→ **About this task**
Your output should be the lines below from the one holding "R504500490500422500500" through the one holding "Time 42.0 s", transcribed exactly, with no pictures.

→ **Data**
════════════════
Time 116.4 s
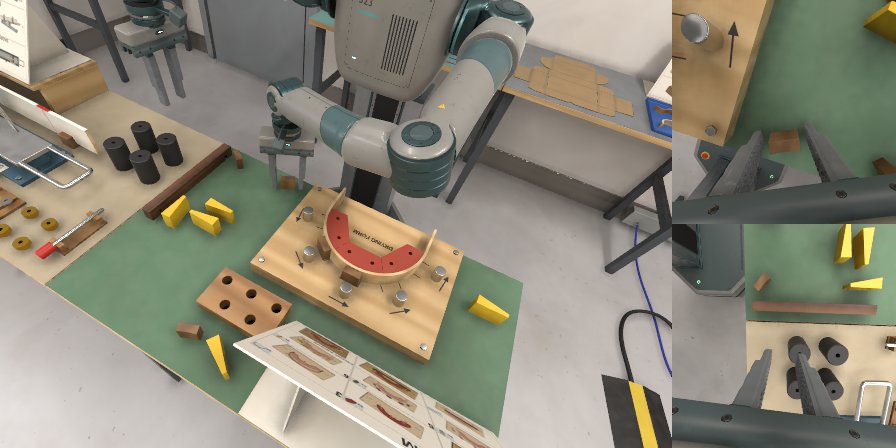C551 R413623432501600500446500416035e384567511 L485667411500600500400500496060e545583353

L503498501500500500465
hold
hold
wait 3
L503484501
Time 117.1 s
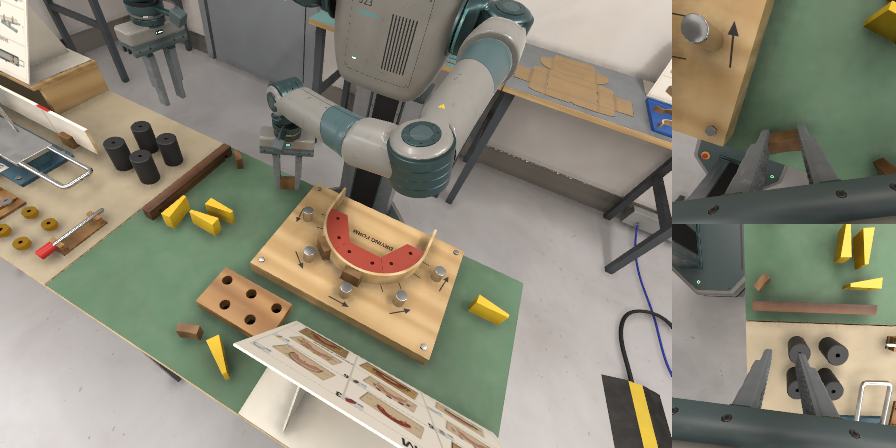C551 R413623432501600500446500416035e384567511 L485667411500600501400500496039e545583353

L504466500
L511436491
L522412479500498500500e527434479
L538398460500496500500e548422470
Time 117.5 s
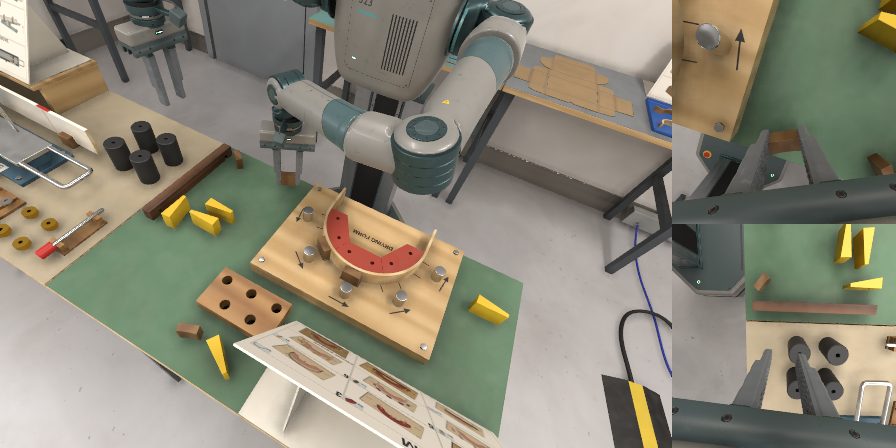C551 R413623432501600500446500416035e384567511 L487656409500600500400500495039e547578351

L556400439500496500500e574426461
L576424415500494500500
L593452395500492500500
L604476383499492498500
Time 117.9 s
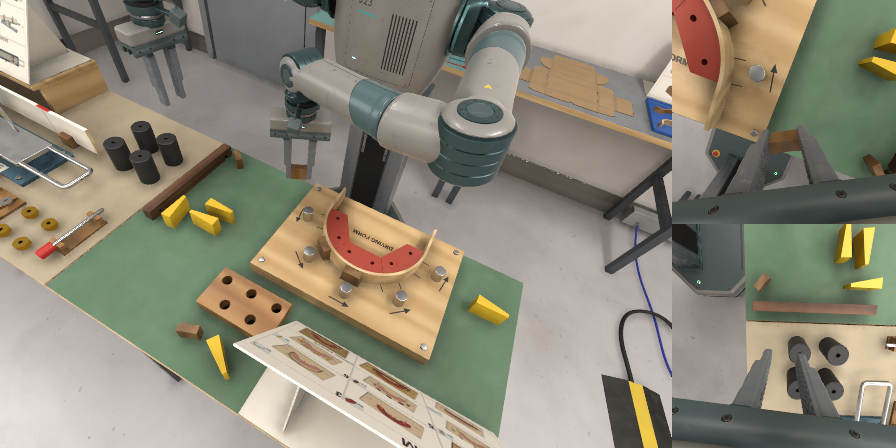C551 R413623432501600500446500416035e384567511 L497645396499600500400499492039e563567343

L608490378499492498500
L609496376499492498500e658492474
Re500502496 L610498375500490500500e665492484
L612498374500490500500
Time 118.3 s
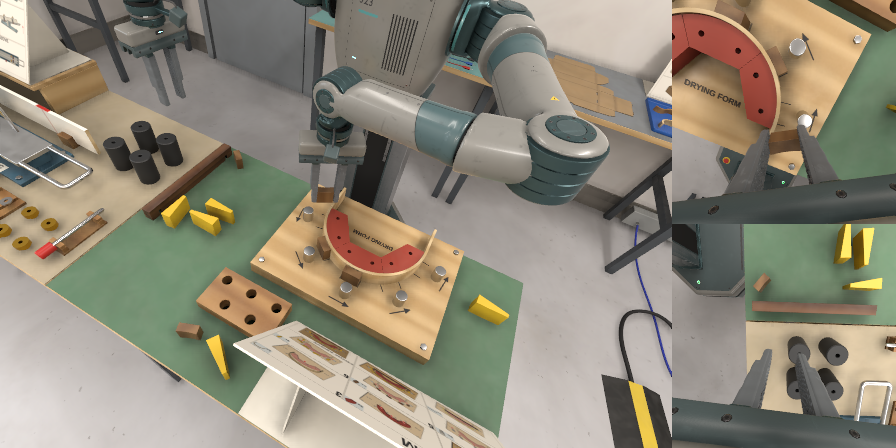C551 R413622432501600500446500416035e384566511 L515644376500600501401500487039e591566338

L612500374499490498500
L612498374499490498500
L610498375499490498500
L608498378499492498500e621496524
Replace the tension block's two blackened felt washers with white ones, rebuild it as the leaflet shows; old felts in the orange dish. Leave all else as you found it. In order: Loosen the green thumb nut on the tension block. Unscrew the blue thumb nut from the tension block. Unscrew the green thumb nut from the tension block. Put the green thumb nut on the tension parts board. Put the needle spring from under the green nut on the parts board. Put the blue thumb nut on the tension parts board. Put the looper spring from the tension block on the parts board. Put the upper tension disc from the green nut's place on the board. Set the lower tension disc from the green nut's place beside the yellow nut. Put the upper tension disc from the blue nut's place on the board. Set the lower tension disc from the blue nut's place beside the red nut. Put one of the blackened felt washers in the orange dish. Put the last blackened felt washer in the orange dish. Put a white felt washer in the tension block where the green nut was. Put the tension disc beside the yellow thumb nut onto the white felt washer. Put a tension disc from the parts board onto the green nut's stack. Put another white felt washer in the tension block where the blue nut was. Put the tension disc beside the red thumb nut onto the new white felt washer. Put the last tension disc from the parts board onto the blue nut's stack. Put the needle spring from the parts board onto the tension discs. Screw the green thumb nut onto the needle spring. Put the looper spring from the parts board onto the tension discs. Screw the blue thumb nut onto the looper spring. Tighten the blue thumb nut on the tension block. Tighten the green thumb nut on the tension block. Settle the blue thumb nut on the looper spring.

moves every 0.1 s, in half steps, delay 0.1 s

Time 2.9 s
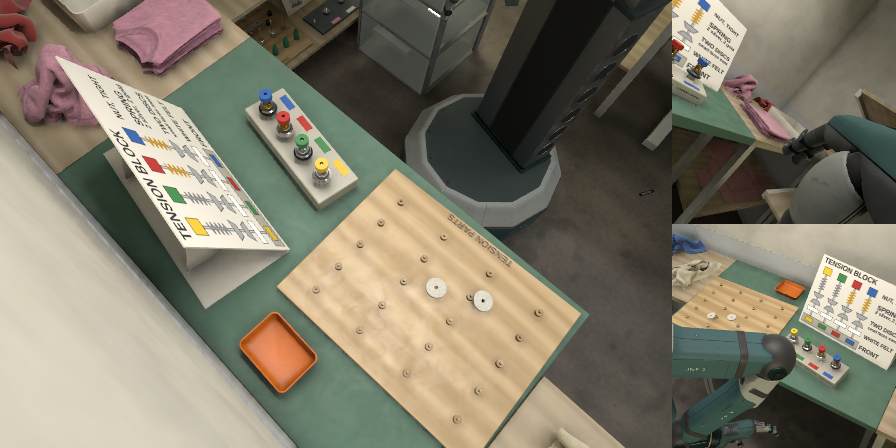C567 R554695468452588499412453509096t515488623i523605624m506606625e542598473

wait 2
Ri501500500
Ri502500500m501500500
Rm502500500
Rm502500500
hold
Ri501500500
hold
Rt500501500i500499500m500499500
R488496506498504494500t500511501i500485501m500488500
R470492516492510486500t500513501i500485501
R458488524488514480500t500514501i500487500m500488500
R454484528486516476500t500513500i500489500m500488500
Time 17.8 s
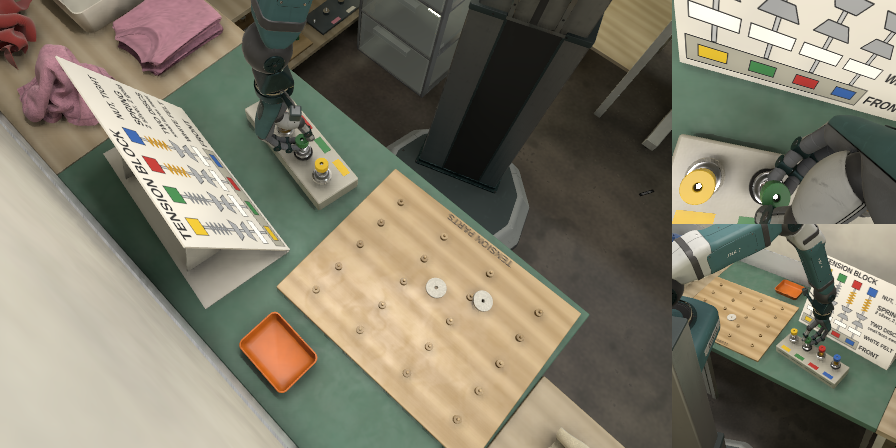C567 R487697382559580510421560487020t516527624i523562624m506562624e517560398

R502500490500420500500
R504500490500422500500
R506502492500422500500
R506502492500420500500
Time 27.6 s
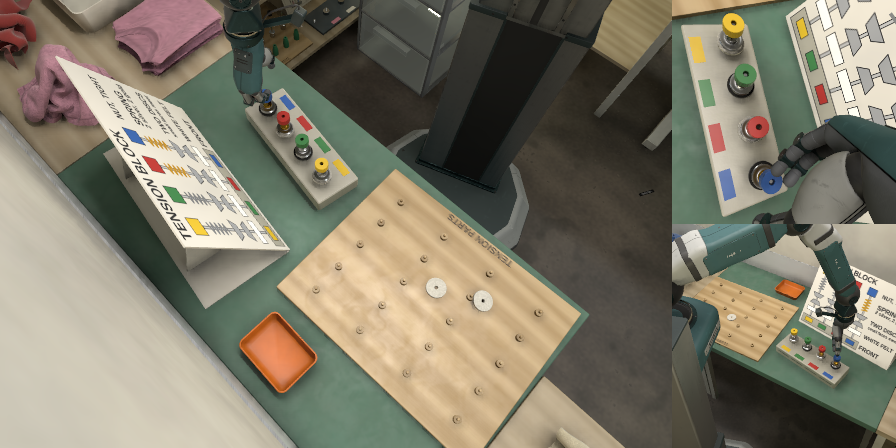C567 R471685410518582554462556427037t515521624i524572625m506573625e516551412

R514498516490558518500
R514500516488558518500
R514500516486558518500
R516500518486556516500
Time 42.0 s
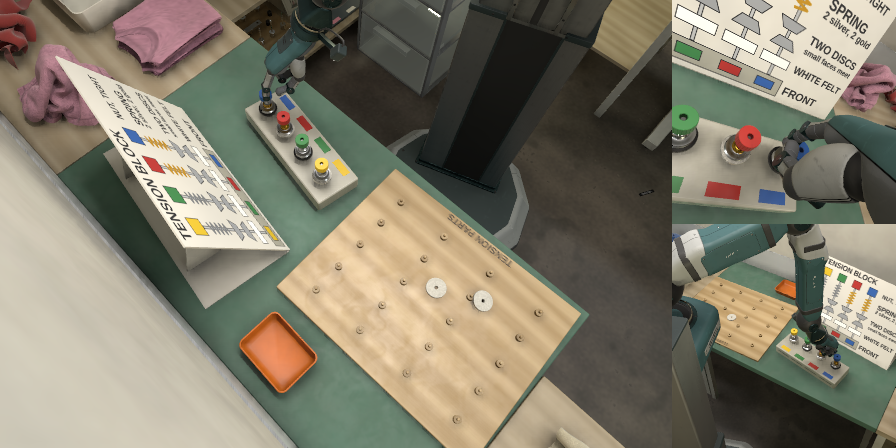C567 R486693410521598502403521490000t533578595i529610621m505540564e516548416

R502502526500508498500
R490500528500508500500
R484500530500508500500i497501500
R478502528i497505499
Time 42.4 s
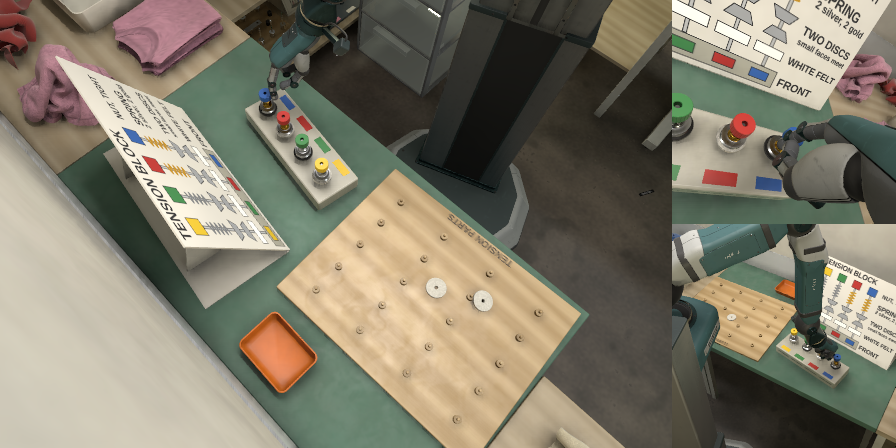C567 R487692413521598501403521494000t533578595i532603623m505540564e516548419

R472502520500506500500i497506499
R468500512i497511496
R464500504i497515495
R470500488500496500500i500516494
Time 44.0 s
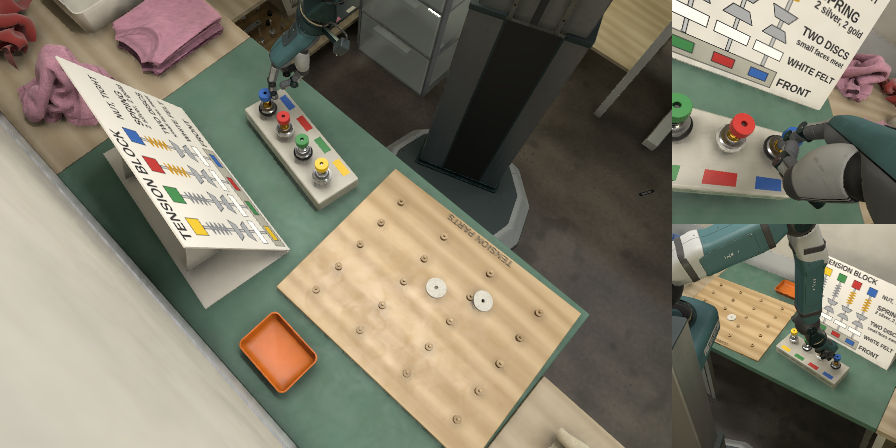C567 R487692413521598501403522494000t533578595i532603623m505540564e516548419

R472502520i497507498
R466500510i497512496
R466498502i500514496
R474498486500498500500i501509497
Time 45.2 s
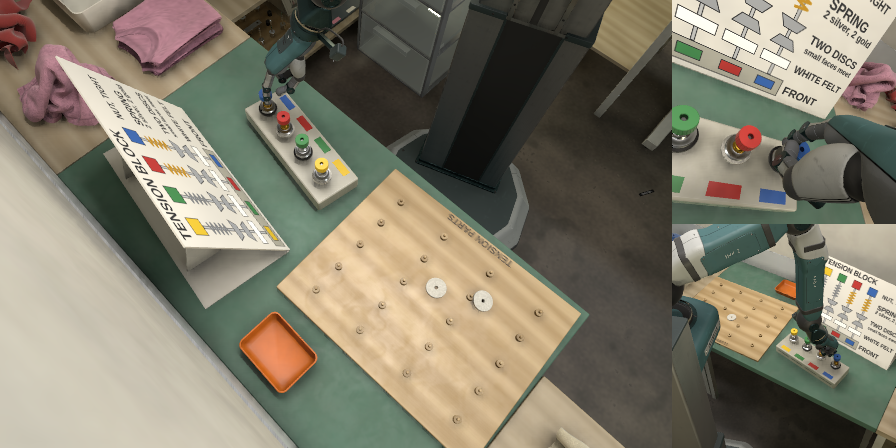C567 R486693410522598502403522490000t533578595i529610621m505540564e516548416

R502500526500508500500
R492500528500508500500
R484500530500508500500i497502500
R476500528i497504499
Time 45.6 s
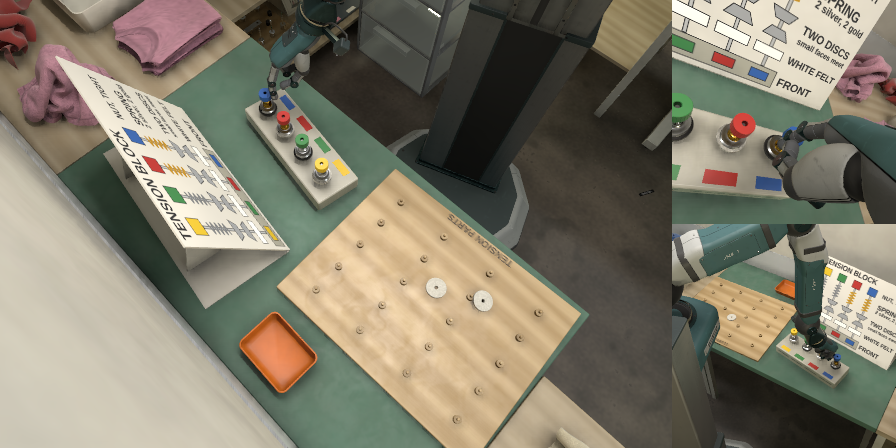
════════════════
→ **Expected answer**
R504500490500422500500
R506502492500422500500
R506502492500420500500
Time 27.6 s
C567 R471685410518582554462556427037t515521624i524572625m506573625e516551412

R514498516490558518500
R514500516488558518500
R514500516486558518500
R516500518486556516500
Time 42.0 s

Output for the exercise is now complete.